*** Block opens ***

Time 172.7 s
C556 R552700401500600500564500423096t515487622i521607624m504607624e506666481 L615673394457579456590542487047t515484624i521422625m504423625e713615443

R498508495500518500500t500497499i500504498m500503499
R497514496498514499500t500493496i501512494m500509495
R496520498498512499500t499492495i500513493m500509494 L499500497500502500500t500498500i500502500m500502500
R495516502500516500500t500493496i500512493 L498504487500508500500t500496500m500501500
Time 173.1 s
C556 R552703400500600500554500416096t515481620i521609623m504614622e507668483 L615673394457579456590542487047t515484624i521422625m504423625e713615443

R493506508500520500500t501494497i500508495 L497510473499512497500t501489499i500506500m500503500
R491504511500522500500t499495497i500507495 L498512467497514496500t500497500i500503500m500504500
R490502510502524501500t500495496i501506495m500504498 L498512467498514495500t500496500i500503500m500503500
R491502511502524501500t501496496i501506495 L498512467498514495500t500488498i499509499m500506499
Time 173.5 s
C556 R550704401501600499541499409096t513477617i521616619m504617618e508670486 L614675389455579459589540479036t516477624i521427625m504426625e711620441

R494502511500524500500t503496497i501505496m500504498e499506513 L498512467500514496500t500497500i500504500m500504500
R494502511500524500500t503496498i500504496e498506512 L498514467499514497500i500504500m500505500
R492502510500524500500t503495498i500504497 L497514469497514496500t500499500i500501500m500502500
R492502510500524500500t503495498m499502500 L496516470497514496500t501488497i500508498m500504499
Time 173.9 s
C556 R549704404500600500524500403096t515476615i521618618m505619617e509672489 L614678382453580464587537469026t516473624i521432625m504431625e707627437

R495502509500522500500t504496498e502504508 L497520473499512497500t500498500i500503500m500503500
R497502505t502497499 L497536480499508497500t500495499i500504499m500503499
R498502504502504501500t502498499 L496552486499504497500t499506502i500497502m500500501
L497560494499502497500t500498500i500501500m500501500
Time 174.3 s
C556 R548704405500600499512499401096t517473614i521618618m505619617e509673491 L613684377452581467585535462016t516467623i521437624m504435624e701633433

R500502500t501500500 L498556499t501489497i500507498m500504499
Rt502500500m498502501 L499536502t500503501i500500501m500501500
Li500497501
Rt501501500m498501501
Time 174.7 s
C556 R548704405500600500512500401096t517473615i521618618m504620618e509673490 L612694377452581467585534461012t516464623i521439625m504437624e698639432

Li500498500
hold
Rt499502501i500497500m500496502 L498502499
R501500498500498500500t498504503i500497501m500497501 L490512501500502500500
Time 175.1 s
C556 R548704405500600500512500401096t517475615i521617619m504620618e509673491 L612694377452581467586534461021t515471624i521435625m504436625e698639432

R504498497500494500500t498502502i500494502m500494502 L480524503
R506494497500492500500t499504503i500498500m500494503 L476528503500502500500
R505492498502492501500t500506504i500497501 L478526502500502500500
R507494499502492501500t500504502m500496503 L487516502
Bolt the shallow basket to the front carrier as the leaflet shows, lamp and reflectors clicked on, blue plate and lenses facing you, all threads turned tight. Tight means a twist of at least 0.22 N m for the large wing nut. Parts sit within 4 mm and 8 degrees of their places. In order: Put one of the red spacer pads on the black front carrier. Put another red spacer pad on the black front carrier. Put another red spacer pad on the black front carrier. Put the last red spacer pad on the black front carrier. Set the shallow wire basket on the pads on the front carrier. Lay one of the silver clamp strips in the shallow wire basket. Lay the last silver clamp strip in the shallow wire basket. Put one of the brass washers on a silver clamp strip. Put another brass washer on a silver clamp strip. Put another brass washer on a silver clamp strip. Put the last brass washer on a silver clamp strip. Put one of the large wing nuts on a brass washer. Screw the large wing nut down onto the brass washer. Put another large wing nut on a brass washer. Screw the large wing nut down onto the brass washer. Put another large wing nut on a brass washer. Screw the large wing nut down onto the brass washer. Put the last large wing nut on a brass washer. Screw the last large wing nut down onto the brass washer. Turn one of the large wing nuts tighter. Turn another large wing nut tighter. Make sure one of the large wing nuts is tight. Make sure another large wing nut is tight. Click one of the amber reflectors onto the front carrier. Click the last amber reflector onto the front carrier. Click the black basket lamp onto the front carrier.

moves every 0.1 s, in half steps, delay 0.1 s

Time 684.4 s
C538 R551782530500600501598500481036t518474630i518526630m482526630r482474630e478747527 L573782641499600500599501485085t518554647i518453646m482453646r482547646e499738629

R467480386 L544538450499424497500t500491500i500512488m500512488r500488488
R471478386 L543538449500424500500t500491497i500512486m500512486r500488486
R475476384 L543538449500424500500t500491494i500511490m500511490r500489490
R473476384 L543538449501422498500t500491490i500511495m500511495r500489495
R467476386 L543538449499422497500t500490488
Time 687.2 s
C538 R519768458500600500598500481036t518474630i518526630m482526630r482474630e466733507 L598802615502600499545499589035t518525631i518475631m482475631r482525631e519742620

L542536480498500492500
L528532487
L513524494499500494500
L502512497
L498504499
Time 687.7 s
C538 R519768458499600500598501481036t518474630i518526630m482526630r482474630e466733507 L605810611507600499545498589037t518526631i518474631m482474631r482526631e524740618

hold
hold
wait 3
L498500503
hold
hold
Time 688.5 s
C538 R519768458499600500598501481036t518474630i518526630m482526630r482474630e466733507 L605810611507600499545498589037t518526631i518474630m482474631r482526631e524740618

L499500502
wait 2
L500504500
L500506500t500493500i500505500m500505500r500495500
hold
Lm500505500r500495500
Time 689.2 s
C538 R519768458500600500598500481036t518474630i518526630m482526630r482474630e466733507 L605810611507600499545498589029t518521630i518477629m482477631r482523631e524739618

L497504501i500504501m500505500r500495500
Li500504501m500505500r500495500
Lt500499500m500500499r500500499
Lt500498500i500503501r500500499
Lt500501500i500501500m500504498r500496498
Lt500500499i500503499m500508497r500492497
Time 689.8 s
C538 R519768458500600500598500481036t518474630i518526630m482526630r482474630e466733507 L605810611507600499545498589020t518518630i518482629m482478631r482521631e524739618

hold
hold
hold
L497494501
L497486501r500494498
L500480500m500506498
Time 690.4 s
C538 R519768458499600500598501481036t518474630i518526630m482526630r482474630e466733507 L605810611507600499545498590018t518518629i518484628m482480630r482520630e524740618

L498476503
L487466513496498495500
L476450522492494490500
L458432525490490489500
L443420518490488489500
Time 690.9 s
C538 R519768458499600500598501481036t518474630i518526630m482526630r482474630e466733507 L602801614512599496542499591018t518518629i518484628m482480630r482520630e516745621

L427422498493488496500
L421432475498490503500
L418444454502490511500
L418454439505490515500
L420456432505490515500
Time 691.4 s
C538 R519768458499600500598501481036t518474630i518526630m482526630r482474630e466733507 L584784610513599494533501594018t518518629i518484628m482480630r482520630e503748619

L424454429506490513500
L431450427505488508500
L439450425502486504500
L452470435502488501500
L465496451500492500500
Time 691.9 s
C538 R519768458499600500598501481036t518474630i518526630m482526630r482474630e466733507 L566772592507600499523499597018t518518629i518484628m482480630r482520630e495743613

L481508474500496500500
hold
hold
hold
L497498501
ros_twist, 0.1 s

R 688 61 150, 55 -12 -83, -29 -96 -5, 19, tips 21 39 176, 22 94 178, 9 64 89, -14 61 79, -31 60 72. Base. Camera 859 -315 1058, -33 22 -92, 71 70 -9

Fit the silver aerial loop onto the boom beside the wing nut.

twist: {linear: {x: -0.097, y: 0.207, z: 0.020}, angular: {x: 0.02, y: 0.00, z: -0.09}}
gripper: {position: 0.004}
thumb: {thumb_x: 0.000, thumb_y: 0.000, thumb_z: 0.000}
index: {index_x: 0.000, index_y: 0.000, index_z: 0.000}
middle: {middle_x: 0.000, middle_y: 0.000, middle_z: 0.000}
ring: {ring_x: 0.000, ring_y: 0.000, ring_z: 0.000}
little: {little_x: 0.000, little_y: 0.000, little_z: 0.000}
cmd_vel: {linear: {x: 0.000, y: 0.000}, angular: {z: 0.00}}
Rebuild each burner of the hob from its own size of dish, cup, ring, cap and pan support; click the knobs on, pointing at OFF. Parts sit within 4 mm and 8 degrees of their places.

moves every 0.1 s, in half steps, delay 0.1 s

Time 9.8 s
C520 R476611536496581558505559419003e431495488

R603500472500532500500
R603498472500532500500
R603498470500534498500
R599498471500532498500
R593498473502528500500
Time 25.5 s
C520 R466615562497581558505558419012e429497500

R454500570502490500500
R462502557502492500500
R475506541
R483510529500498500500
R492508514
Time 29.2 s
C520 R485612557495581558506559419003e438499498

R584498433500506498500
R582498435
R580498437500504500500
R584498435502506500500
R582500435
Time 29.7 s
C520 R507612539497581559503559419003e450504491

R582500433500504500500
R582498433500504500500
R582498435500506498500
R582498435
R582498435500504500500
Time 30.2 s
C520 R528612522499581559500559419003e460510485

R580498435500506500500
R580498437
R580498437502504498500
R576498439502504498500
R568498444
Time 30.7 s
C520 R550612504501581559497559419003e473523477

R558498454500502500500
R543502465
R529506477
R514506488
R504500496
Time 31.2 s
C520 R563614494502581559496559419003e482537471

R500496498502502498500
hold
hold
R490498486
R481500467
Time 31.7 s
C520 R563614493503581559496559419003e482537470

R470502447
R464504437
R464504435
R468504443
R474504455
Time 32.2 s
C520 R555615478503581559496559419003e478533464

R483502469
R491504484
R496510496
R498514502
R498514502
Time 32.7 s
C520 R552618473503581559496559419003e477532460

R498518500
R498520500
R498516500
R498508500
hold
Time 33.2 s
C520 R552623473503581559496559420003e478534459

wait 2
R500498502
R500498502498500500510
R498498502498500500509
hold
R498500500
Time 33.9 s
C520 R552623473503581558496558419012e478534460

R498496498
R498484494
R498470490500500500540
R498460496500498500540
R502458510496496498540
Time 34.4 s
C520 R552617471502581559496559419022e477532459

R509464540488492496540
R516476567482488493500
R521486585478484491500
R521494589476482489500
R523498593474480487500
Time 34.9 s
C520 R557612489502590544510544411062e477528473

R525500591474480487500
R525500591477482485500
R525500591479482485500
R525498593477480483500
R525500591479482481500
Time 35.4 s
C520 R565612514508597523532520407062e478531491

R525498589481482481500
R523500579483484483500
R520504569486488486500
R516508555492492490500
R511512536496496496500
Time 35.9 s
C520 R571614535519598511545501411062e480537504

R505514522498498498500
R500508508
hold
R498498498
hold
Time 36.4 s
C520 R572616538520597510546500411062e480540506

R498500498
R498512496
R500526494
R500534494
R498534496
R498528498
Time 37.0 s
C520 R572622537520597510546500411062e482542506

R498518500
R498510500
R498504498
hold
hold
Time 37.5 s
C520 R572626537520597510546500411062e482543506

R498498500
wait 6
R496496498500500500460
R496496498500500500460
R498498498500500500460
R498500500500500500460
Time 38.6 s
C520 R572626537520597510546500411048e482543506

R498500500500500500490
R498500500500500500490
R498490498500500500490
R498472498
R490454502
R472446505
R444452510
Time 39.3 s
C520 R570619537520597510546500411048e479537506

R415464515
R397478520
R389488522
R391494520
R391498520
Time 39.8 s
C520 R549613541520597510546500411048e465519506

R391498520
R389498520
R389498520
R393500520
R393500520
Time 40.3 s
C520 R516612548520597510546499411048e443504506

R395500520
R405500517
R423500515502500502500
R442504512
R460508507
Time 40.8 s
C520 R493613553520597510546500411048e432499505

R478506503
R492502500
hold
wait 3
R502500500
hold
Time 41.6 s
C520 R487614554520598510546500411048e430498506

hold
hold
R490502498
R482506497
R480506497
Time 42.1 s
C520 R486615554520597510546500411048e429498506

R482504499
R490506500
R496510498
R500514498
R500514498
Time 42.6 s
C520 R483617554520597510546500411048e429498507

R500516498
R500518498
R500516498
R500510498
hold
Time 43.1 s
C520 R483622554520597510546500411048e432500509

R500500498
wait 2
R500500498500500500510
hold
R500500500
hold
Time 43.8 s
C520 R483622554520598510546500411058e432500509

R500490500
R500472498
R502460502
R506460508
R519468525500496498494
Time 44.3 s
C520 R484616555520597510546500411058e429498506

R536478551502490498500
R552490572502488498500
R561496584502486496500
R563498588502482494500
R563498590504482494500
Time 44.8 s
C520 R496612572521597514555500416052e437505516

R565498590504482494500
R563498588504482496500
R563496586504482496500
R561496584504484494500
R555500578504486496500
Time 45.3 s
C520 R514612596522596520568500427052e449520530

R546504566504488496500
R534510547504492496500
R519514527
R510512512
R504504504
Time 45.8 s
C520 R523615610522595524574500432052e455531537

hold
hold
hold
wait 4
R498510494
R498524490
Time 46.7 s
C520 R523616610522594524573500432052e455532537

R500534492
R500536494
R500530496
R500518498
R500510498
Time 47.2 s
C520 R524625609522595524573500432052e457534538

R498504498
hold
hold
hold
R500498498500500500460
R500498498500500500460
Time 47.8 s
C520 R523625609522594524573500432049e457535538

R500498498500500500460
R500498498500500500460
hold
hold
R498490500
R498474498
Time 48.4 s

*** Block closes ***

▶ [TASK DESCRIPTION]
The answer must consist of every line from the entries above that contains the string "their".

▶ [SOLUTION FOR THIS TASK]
Bolt the shallow basket to the front carrier as the leaflet shows, lamp and reflectors clicked on, blue plate and lenses facing you, all threads turned tight. Tight means a twist of at least 0.22 N m for the large wing nut. Parts sit within 4 mm and 8 degrees of their places. In order: Put one of the red spacer pads on the black front carrier. Put another red spacer pad on the black front carrier. Put another red spacer pad on the black front carrier. Put the last red spacer pad on the black front carrier. Set the shallow wire basket on the pads on the front carrier. Lay one of the silver clamp strips in the shallow wire basket. Lay the last silver clamp strip in the shallow wire basket. Put one of the brass washers on a silver clamp strip. Put another brass washer on a silver clamp strip. Put another brass washer on a silver clamp strip. Put the last brass washer on a silver clamp strip. Put one of the large wing nuts on a brass washer. Screw the large wing nut down onto the brass washer. Put another large wing nut on a brass washer. Screw the large wing nut down onto the brass washer. Put another large wing nut on a brass washer. Screw the large wing nut down onto the brass washer. Put the last large wing nut on a brass washer. Screw the last large wing nut down onto the brass washer. Turn one of the large wing nuts tighter. Turn another large wing nut tighter. Make sure one of the large wing nuts is tight. Make sure another large wing nut is tight. Click one of the amber reflectors onto the front carrier. Click the last amber reflector onto the front carrier. Click the black basket lamp onto the front carrier.
Rebuild each burner of the hob from its own size of dish, cup, ring, cap and pan support; click the knobs on, pointing at OFF. Parts sit within 4 mm and 8 degrees of their places.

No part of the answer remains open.